| Users/Data Size | Horizontal Partitioning | Vertical Partitioning |
|---|---|---|
| 100 users / small data | Single database instance; simple queries | Single database; all columns together |
| 10,000 users / medium data | Split data rows across shards by user ID; reduces row size per shard | Split tables by columns (e.g., user info separate from logs); reduces column size per query |
| 1 million users / large data | Many shards; each handles subset of users; easier to scale writes | Tables split by feature sets; some queries need joins across vertical partitions |
| 100 million users / huge data | Hundreds of shards; complex routing; cross-shard queries costly | Multiple vertical partitions across clusters; increased join complexity; possible duplication |
Horizontal vs vertical partitioning in HLD - Scaling Approaches Compared
At small scale, the database handles all data easily.

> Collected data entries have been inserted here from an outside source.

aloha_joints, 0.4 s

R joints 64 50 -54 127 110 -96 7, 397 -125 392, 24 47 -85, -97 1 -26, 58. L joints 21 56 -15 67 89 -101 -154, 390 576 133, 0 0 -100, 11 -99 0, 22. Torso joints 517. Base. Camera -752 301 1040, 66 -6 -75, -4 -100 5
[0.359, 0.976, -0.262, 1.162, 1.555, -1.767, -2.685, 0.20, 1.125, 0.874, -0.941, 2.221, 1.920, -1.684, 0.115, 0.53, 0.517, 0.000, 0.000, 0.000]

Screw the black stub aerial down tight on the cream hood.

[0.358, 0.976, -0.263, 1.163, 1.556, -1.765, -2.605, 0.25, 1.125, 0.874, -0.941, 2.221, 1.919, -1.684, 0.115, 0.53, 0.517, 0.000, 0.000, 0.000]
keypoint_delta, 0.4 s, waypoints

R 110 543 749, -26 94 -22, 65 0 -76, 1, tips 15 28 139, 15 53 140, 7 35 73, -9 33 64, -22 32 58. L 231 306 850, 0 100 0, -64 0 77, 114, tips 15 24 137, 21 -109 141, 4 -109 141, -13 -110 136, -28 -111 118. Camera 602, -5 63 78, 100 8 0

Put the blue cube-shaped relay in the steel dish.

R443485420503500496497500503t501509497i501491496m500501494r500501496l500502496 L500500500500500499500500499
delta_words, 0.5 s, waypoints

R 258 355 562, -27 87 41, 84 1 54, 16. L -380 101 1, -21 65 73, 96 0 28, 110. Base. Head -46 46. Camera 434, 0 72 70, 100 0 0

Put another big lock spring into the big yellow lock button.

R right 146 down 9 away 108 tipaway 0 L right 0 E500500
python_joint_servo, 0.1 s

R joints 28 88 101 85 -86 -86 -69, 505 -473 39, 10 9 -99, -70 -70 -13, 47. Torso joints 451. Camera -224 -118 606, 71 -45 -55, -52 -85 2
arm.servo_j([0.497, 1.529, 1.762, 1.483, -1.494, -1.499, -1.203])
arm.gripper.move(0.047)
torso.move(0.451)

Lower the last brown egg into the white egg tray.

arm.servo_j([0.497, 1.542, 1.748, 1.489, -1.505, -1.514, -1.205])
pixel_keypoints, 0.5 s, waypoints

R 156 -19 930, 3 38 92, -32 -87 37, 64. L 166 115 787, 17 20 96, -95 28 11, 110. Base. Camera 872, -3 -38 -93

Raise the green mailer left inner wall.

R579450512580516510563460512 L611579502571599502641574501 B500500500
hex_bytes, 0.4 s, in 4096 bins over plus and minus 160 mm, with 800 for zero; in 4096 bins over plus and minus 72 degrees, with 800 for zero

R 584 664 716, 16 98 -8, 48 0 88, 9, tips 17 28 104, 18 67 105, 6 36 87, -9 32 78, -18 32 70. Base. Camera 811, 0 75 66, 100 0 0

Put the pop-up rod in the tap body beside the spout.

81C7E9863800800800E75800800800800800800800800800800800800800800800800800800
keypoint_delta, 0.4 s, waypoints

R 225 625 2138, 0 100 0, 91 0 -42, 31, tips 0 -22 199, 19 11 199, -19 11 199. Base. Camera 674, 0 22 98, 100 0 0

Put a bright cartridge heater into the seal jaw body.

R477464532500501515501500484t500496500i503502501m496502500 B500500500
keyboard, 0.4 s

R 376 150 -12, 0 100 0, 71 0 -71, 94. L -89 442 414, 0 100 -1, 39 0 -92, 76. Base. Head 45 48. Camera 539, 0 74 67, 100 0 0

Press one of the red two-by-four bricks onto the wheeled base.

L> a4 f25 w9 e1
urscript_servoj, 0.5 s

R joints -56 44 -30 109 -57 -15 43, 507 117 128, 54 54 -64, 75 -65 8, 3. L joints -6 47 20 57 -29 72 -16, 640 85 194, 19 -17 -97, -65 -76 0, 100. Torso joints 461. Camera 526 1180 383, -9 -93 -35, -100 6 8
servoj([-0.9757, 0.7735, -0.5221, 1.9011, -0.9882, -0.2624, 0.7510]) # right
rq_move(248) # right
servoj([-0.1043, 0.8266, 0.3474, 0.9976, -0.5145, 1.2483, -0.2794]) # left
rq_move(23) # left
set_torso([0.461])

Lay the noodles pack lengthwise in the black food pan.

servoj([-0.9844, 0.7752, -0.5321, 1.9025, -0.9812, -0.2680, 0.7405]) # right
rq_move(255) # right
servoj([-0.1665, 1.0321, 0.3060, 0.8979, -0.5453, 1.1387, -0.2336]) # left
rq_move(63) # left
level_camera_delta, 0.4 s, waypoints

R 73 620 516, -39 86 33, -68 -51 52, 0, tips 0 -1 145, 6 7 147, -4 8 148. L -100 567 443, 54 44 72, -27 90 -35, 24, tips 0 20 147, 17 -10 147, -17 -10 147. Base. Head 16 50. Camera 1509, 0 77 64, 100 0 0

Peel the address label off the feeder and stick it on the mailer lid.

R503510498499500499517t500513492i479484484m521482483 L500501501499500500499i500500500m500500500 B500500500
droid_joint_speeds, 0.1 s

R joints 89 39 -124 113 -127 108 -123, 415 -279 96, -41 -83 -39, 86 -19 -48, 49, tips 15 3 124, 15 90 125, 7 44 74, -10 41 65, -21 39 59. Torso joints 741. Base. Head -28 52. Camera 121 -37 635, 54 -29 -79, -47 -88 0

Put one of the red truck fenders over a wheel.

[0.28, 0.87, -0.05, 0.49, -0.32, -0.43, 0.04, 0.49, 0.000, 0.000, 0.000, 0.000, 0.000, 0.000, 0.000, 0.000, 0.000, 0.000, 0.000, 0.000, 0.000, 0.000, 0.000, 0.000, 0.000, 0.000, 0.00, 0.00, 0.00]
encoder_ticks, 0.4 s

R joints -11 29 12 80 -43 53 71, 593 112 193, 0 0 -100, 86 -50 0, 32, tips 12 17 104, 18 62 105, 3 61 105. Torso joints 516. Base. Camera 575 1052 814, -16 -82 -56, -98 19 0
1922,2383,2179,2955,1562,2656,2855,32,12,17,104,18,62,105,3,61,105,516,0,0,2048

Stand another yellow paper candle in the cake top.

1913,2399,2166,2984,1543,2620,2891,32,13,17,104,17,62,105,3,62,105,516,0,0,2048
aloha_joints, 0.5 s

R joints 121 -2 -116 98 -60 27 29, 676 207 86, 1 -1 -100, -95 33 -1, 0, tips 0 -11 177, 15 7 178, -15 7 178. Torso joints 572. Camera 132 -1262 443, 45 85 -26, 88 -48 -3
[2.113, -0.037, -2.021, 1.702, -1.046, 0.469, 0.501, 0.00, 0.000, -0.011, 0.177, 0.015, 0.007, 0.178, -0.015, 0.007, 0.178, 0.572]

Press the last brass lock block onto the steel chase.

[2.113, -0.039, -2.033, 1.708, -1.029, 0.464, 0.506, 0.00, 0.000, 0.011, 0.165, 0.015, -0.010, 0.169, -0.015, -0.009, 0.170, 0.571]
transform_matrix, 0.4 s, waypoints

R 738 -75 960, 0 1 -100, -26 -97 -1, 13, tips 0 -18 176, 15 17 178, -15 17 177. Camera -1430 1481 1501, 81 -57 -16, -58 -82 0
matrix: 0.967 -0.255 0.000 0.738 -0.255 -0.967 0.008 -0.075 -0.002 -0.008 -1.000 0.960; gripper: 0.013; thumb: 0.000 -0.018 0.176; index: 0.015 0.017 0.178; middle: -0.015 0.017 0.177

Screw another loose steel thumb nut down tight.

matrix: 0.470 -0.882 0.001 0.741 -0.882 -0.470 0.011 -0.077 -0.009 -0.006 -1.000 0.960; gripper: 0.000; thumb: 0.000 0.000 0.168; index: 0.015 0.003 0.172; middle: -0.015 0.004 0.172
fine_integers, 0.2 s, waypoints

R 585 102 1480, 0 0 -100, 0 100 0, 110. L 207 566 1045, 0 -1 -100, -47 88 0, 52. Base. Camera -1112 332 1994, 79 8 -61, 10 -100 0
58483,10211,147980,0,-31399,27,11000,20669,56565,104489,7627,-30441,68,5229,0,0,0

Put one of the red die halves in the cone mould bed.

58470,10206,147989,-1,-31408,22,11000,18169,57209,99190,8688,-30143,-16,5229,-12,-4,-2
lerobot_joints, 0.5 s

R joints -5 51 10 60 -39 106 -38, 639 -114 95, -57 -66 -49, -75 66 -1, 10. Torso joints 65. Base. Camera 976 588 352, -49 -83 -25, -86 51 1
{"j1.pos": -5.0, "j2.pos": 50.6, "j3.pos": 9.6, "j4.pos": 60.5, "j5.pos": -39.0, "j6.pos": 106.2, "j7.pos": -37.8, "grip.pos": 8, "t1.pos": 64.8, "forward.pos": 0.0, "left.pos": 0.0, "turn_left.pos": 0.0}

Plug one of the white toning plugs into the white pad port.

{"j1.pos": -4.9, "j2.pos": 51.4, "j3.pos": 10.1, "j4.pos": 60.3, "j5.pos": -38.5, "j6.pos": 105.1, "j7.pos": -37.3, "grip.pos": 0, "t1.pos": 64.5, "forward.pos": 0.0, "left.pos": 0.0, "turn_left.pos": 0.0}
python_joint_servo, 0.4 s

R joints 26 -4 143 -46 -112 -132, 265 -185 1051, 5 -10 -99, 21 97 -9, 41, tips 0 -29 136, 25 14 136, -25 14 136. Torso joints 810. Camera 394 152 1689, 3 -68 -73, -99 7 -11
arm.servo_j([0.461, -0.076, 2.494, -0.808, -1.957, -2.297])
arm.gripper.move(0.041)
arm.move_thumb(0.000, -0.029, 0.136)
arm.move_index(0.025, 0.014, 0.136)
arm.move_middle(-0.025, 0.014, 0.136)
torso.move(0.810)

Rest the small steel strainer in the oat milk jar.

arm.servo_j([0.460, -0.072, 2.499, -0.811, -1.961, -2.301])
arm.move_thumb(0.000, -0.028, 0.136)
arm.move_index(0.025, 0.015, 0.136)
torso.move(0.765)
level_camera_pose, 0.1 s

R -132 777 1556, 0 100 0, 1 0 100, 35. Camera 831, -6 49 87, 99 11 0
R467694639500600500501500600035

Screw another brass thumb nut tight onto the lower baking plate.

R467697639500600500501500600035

As users grow, the first bottleneck is usually the database storage and query performance.
Horizontal partitioning bottleneck: Single shard storage and write throughput limits.
Vertical partitioning bottleneck: Complex joins across partitions slow queries.
- Horizontal Partitioning: Add more shards to distribute rows; use consistent hashing or range-based sharding; implement routing layer to direct queries.
- Vertical Partitioning: Separate tables by feature or column groups; optimize queries to avoid unnecessary joins; replicate frequently joined partitions.
- Combine both: Use horizontal partitioning within vertical partitions for very large scale.
- Use caching layers to reduce database load.
- Use read replicas to scale read-heavy workloads.
Assuming 1 million users, each generating 10 requests per second:
- Total requests: 10 million QPS (queries per second).
- Single DB instance handles ~5,000 QPS → Need ~2,000 shards for horizontal partitioning.
- Storage per user: 1 MB → Total 1 TB data; split across shards or vertical tables.
- Network bandwidth: 1 Gbps = 125 MB/s; large data transfers require multiple network interfaces or data centers.
Start by explaining the difference: horizontal splits rows, vertical splits columns.
Discuss pros and cons of each with examples.
Identify bottlenecks based on data size and query patterns.
Suggest scaling steps logically: start with vertical if columns are large, horizontal if rows grow fast.
Mention combining both for complex systems.
Your database handles 1000 QPS. Traffic grows 10x to 10,000 QPS. What do you do first?
Answer: Implement horizontal partitioning (sharding) to distribute load across multiple database instances, because a single instance cannot handle 10x the queries.